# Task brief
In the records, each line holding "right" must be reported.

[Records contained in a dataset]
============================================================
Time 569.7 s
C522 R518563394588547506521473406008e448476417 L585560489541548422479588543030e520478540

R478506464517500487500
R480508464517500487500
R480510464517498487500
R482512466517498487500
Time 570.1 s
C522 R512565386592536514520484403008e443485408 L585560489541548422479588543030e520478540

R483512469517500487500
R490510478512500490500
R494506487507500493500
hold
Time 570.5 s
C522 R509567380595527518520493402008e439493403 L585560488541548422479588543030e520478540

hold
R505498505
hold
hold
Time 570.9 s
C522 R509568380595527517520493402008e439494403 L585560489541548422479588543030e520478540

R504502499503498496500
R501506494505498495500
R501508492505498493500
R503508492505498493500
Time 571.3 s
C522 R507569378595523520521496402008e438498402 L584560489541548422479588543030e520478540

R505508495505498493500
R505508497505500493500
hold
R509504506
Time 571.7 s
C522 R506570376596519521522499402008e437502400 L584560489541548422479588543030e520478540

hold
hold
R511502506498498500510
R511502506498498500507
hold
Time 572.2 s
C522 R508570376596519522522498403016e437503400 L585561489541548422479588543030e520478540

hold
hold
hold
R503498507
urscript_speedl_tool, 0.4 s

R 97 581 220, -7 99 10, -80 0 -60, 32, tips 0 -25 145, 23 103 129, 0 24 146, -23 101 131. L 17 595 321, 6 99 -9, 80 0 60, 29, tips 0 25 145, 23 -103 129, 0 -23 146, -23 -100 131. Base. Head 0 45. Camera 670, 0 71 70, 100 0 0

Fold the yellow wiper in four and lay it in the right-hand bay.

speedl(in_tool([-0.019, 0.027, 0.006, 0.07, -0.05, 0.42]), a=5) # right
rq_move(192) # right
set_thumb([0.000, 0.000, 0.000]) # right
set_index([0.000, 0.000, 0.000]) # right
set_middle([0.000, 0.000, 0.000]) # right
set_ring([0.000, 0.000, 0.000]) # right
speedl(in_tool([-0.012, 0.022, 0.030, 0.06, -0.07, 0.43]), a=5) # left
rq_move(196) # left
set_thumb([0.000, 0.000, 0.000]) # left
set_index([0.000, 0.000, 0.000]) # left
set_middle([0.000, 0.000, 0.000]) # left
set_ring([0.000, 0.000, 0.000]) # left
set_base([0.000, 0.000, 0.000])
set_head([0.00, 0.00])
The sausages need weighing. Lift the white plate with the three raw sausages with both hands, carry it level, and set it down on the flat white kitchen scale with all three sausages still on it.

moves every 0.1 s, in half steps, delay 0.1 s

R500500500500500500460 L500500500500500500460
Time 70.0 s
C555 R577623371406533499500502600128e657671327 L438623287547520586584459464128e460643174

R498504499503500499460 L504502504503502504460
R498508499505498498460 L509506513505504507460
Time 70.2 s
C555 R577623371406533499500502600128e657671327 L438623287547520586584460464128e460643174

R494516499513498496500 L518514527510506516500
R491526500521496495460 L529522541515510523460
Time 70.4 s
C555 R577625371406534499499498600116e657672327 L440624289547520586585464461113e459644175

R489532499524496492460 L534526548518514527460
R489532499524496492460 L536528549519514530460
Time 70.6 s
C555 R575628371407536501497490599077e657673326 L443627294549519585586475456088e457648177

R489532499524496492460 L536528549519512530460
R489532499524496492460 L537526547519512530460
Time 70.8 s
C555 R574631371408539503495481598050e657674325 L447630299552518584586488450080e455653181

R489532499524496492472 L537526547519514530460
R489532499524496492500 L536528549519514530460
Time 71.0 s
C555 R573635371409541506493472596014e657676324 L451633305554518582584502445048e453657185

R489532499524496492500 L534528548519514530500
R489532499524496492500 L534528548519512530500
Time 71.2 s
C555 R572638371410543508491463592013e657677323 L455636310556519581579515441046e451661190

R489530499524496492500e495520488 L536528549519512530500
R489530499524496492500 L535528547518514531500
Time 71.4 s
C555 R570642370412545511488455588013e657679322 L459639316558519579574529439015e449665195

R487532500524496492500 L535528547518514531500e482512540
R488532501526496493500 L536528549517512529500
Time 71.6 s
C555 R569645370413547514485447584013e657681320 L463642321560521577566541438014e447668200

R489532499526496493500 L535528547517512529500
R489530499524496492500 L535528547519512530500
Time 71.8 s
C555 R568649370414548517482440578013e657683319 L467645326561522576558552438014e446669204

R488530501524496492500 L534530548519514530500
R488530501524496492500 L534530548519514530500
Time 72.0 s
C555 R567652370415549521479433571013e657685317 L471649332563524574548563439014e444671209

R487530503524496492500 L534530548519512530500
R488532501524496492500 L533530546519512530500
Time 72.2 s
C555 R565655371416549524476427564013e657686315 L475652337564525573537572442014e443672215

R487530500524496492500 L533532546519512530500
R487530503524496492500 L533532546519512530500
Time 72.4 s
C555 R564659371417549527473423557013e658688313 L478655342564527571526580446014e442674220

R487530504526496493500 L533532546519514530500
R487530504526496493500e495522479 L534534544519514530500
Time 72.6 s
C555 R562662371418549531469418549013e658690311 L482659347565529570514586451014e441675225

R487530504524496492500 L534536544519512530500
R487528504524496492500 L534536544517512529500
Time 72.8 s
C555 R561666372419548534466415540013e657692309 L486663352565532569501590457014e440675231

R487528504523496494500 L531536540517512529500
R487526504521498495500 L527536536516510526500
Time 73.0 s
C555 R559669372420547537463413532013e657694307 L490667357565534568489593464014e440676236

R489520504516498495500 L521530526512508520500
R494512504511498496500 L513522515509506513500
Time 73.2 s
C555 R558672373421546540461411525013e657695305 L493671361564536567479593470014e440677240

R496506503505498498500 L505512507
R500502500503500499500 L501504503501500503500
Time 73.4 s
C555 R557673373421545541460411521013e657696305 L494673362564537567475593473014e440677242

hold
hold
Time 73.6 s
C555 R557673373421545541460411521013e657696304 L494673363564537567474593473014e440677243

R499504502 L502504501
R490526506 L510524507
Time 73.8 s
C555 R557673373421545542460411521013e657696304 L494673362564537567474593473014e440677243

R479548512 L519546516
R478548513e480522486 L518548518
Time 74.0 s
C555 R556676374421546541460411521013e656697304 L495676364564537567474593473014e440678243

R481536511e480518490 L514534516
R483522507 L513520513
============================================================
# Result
Fold the yellow wiper in four and lay it in the right-hand bay.
speedl(in_tool([-0.019, 0.027, 0.006, 0.07, -0.05, 0.42]), a=5) # right
rq_move(192) # right
set_thumb([0.000, 0.000, 0.000]) # right
set_index([0.000, 0.000, 0.000]) # right
set_middle([0.000, 0.000, 0.000]) # right
set_ring([0.000, 0.000, 0.000]) # right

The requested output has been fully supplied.